In Louisville; Kentucky, a major malpractice case has been filed by a man who consented to a circumcision and instead discovered after the surgery that the doctors had amputated his penis. Philip Seaton has sued both the surgeon Dr. John Patterson and anesthesiologist, Dr. Oliver James. This is a recent example of the ongoing debate in torts over the scope of the “emergency rule” and authority of doctors to act without consent. Putting aside the sensational or gruesome elements, the case is highly illustrative of the problems in this area of torts.
Seaton consented to a circumcision, but the doctors claim that they found cancer and decided to proceed in the best interests of the patient. Not only did Seaton object that he should have been asked for such consent but he objects that he did not consent to the use of general anesthesia. Not surprisingly, he is seeking punitive damages.
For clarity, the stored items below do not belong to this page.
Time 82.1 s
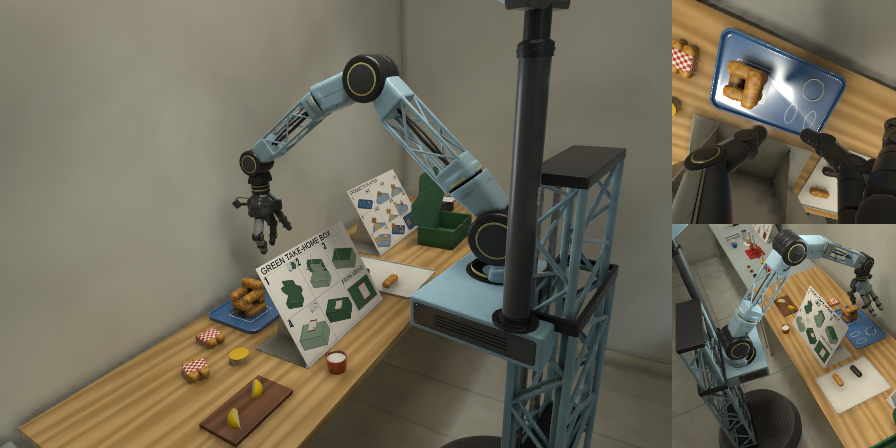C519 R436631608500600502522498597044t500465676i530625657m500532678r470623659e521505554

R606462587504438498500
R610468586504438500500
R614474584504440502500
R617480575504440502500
This could make for an interesting case on the scope of the emergency rule, though I would bet on Seaton. Under the emergency rule, doctors can act without consent to stabilize a patient or to protect him from imminent serious injury or death if he lacks the capacity or consciousness to make the decision. However, the rule is limited. If a patient can be stabilized without serious risk, he should be given the opportunity to decide the matter for himself. In this case, it is unclear why such steps were not taken. The risk of putting someone under anesthesia twice is generally not sufficient to negate consent.
One of the best known cases in this area is Mohr v.Williams, a 1905 case out of Minnesota. In that case, a surgeon and a family doctor elected to do surgery on the left ear of Ms. Mohr, who gave consent for surgery on her right ear. The doctors had not fully inspected the other ear until the surgery and decided that it was in worse shape. The Court held that, even if the operation were successful, it still constitutes battery since they lacked consent for that surgery.
Seaton clearly has the advantage here and the issue will come down to the waiver form that he signed before the surgery. Those forms are occasionally set aside by courts, but often contain sweeping consent for doctors. Even if the forms are not a defense, the doctors may claim consent in there conferral with the patient.